This country is in desperate and urgent need of a National Salaries, Wages and Income Commission.
The disparity between the haves and have not’s, between the highest paid and lowest and indeed between what people earn from the public service is ever widening to the detriment of the majority of Zambians.
When oil prices increased recently Ministers and senior Government officials enjoyed an automatic income adjustment to their earnings to cushion them. A proportional increase in their fuel allowance was effected to ensure that they were not “disadvantaged”.
Not so with the rest of population. At the lowest end of the population, the peasant farmer must now absorb the increased cost in transport and of goods and services they use.
A little earlier too, public service workers received a whopping salary increase that will see the lowest paid worker earning about K3million a month. This works out at about 46 bags of maize, which an ordinary peasant farmer is most unlikely to produce and yet he is expected to live on the meager income from the fields.
What is most unfair is the fact that the increase in public service workers salaries means an increase in Government expenditure on emoluments which in turn means that the delivery on social services will be affected.
Instead of increasing the public purse for communal good, the removal of subsidy on petroleum products will instead mean a diminution in the available resources meant for public good.
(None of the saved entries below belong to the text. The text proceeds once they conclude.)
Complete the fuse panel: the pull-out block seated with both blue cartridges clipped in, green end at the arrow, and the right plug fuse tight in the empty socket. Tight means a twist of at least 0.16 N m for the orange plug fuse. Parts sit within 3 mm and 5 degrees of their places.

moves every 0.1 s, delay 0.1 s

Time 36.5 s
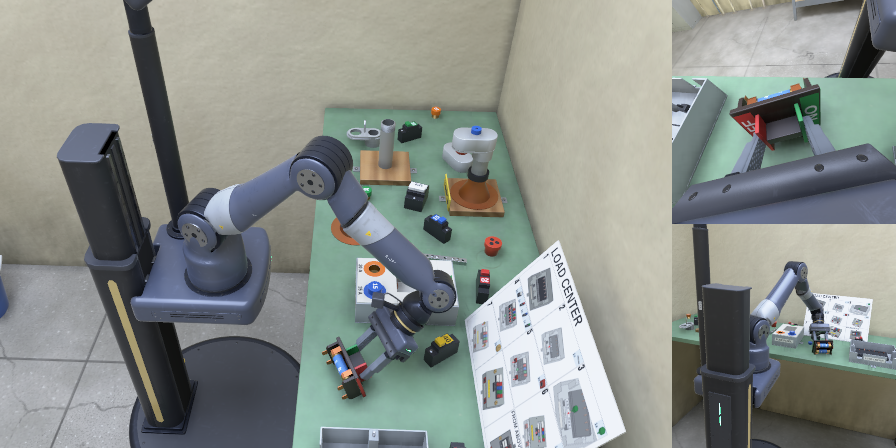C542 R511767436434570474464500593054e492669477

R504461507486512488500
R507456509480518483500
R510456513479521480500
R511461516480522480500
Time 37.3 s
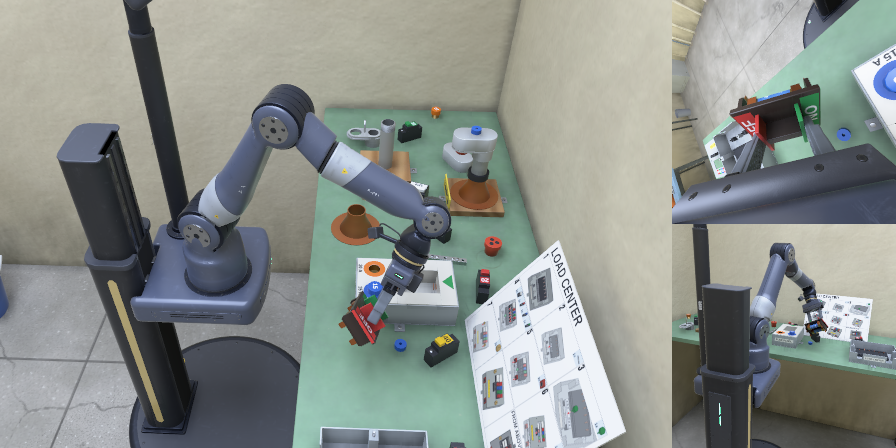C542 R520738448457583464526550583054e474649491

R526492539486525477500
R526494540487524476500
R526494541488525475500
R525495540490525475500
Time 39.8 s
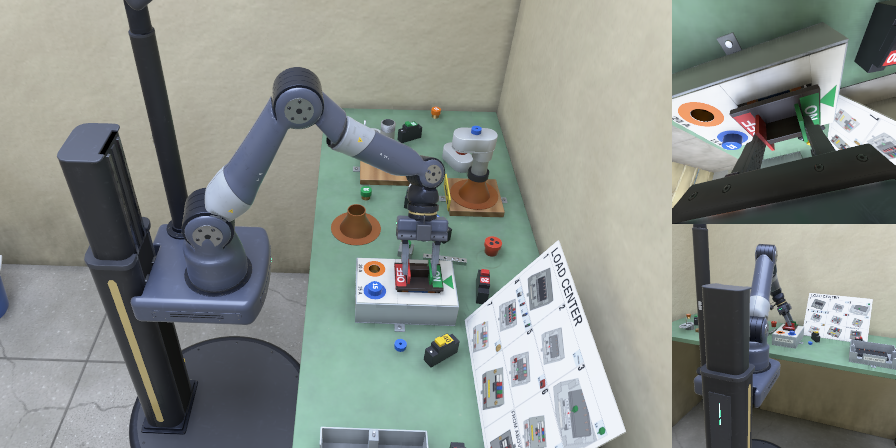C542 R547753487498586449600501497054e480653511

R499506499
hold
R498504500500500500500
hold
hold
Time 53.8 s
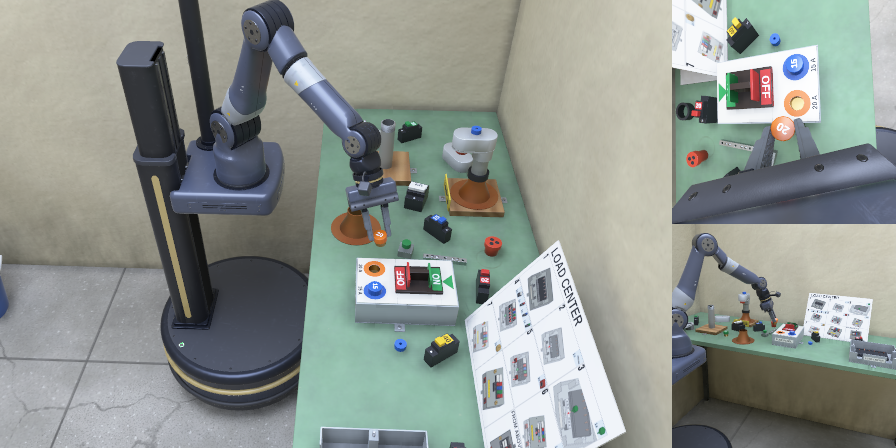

The nation actually still has to be informed of the full implication of the recent public service wage increase on the national treasury.
What has become increasingly clear is that the income disparity has widened even further. The gap between those in Government service and those in the private sector will grow exponentially in September when the public service wages will take effect. This will have a pulling tendency which the economy must brace for.
As soon as the public service wages hit the banks, inflation can be expected to increase substantially. This will put pressure on private sector employers to increase wages and ultimately the wage scenario will become all the more complex and volatile.
The tragedy is that, as Government will be the lead factor, this increase will not be matched by production, it will simply represent additional capacity to consume. This will present a standard economic paradigm, namely more money chasing the same amount of goods. The result is obvious.
Ultimately the inequality between public and private sectors will have to be bridged, meaning that private employers must increase prices to raise enough money to pay higher wages.
In all this the peasant farmer will suffer the most, considering that his capacity to increase income is almost non-existent.
That is why we are recommending for a Salaries, Wages and Income Commission that will attempt to make sense of our economy in relation to what will be prevailing salaries for those in full employment, wages for those paid by the hour and income for those who may be engaged in meaningful production including peasant farming where none of the latter apply.
There must be an effort to bring some equity in the market to ensure that equal effort will realize the same benefits. It is not fair that some individuals in Government or indeed parastatal organizations earn about K200million a month while the small scale farmer earns less than K10million a year.
Apart from the superficial, both have the same needs and will undoubtedly require the same resources to meet them hence the need for an equitable formula.